Help: OASIS Mailing Lists Help | MarkMail Help

[Date Prev] | [Thread Prev] | [Thread Next] | [Date Next] -- [Date Index] | [Thread Index]
Re: [xml-dev] "Maximize the ratio of content to markup" What's the underlying principle?


> The later version provides a higher ratio of content to code (tags).

some semantically rich markup has a ratio of 0.....

http://www.openmath.org/cd/arith1.xhtml#lcm


<OMOBJ xmlns="http://www.openmath.org/OpenMath"; version="2.0" cdbase="http://www.openmath.org/cd";>
  <OMA>
    <OMS cd="relation1" name="eq"/>
    <OMA>
      <OMS cd="arith1" name="lcm"/>
      <OMV name="a"/>
      <OMV name="b"/>
    </OMA>
    <OMA>
      <OMS cd="arith1" name="divide"/>
      <OMA>
        <OMS cd="arith1" name="times"/>
	<OMV name="a"/>
	<OMV name="b"/>
      </OMA>
      <OMA>
        <OMS cd="arith1" name="gcd"/>
        <OMV name="a"/>
        <OMV name="b"/>
      </OMA>
    </OMA>
  </OMA>
</OMOBJ>


 > Why do search engines prefer documents with a higher ratio of content
 > to markup?

A search engine can get a long way by ignoring the markup and just
indexing the text, if it is there. In something like the Openmath
example above, the search engine needs to know what the elements mean
otherwise it can't really index anything useful. On the other hand
a search engine that does understand OpenMath could get a lot more
reliable information from the XML than from the plain text version
 lcm(a,b) = a*b/gcd(a,b)


> What do you think?  Is there a principle of data design being
> illustrated here?  Can you articulate the principle?

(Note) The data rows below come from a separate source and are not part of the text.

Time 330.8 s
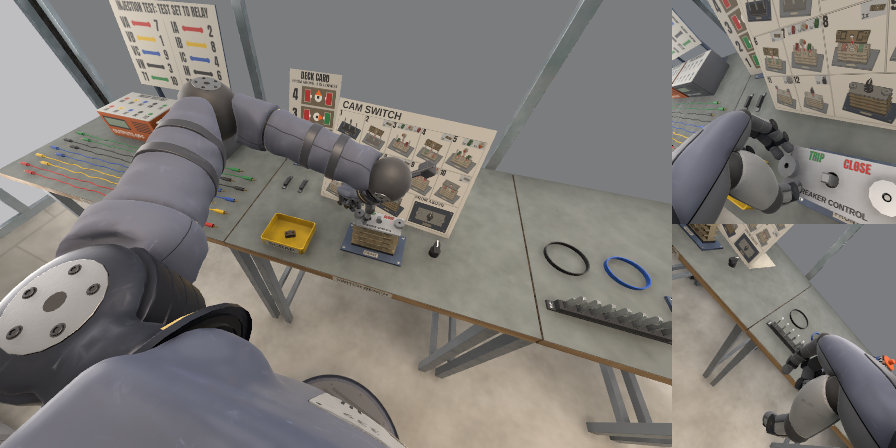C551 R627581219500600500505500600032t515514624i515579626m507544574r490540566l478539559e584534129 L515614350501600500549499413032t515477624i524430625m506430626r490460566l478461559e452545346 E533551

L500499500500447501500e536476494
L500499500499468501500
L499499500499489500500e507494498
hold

No general principle other than that markup is needed when it's needed,
and not needed when it's not.

David

________________________________________________________________________
The Numerical Algorithms Group Ltd is a company registered in England
and Wales with company number 1249803. The registered office is:
Wilkinson House, Jordan Hill Road, Oxford OX2 8DR, United Kingdom.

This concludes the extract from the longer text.